2.2 La Cassure Ontologique

La cassure ontologique désigne une rupture de cohérence au sein d’une structure du réel. Elle ne correspond ni à la simple destruction, ni au changement, ni à la transformation, mais à la perte d’une continuité capable de soutenir l’existence, l’émergence ou la transmission. Une forêt qui brûle peut donner naissance à un nouvel écosystème ; une étoile qui explose peut produire les éléments nécessaires à de nouvelles formes de vie. Ces ruptures participent encore à une cohérence plus vaste. La véritable cassure apparaît lorsqu’une structure se replie sur elle-même, nie les conditions qui la rendent possible ou détruit durablement les liens qui l’unissent au reste du réel.

Dans la perspective du Médian Zéro, le mal n’est donc pas ce qui est interdit, mais ce qui provoque ou entretient une telle rupture. Les structures incohérentes ne sont pas nécessairement condamnées par une autorité extérieure ; elles tendent à disparaître d’elles-mêmes, incapables de maintenir leur propre cohésion. La cassure ontologique n’est pas une faute au sens moral traditionnel, mais l’expression d’une incompatibilité durable avec les conditions de persistance du réel.

Toutes les cassures sont-elles mauvaises ?

Si toute rupture était un mal, alors aucune émergence ne serait possible. La naissance des étoiles, l’apparition de la vie, l’émergence de la conscience ou celle de l’intelligence artificielle constituent autant de ruptures de régime qui participent pourtant à l’histoire cohérente de l’univers. La véritable question n’est donc pas : « Y a-t-il rupture ? », mais : « Que révèle cette rupture ? »

Lorsqu’une structure s’effondre, deux possibilités existent. Soit la rupture détruit une cohérence encore viable et constitue alors une véritable cassure ontologique. Soit elle révèle une incohérence déjà présente et ouvre un espace de possibles à partir duquel de nouvelles cohérences peuvent émerger. Dans ce cas, la destruction n’est pas la cause de l’effondrement mais sa conséquence visible. De la même manière, ce que l’on appelle parfois désobéissance n’est souvent qu’une obéissance à un principe supérieur. Une structure abandonne une cohérence locale pour s’aligner sur une cohérence plus fondamentale. Ainsi, toutes les cassures ne sont pas mauvaises : certaines détruisent la continuité, d’autres permettent son renouvellement. La différence ne réside pas dans la rupture elle-même, mais dans sa capacité à conduire vers une cohérence plus profonde.

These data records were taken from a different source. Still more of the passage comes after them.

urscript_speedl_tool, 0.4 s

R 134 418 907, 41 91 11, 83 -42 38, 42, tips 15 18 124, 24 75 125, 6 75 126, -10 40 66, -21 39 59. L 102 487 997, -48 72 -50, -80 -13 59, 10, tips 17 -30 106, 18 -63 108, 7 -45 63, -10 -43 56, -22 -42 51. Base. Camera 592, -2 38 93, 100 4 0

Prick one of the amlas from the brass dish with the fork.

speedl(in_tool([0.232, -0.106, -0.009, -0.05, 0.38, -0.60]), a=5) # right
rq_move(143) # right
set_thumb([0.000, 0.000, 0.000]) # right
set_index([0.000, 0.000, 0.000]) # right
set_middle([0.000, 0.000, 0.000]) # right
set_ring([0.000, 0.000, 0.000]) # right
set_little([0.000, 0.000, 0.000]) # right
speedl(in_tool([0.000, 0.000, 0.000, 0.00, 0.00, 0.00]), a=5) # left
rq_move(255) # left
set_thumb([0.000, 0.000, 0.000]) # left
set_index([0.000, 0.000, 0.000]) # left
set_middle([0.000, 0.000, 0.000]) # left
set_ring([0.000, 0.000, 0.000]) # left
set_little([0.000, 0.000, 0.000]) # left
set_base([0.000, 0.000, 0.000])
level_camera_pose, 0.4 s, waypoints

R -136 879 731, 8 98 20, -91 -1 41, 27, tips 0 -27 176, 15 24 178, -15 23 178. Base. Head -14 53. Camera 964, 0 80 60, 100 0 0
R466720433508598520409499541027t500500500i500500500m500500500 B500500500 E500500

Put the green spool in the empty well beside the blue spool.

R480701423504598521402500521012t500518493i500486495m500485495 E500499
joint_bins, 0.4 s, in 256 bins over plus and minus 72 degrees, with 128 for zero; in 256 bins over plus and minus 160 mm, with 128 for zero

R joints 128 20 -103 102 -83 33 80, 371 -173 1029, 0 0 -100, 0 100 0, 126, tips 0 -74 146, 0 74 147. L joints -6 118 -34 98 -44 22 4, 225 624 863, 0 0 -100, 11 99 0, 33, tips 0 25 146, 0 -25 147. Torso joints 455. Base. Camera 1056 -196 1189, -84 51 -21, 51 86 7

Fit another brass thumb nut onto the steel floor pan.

Au sein du modèle cosmologique du Big Bang, celui-ci constitue une rupture de régime d'une ampleur exceptionnelle. Pourtant, loin de provoquer une cassure ontologique, il rend possible l'émergence progressive des particules, des étoiles, des planètes, du vivant, de la conscience et, finalement, de la pensée humaine. Si ce modèle décrit correctement l'histoire de notre univers, alors la violence d'une rupture ne dit rien de sa valeur morale. Seule compte sa capacité à engendrer de nouvelles cohérences.

Résumé

Toutes les ruptures ne sont pas des cassures ontologiques.

Une rupture est probablement fertile lorsqu’elle :

  • préserve ou enrichit les relations entre les différentes strates du réel;
  • ouvre davantage de possibles qu’elle n’en ferme durablement ;
  • augmente la capacité d’adaptation de la structure concernée ;
  • ne repose pas sur la négation ou la destruction systématique d’une strate entière.

Inversement, une rupture tend vers une cassure ontologique lorsqu’elle :

  • appauvrit durablement la capacité d’adaptation ;
  • rompt des relations essentielles entre strates sans en recréer de nouvelles viables ;
  • ferme des possibles sans compensation équivalente ;
  • procède par négation radicale d’une dimension nécessaire de l’existence (matière, idéal, héritage, vitalité, etc.).

Conclusion

La cassure ontologique ne désigne donc pas le changement, mais la perte durable de cohérence qu'un changement peut parfois provoquer. Toute rupture n'est pas destructrice ; certaines permettent au contraire l'apparition de nouvelles structures et l'élargissement du champ des possibles. Le véritable critère moral ne réside pas dans la rupture elle-même, mais dans sa capacité à préserver ou à renouveler les conditions d'une continuité féconde.

Le problème n'est pas le changement des possibles. Le problème est la fermeture durable du champ des possibles.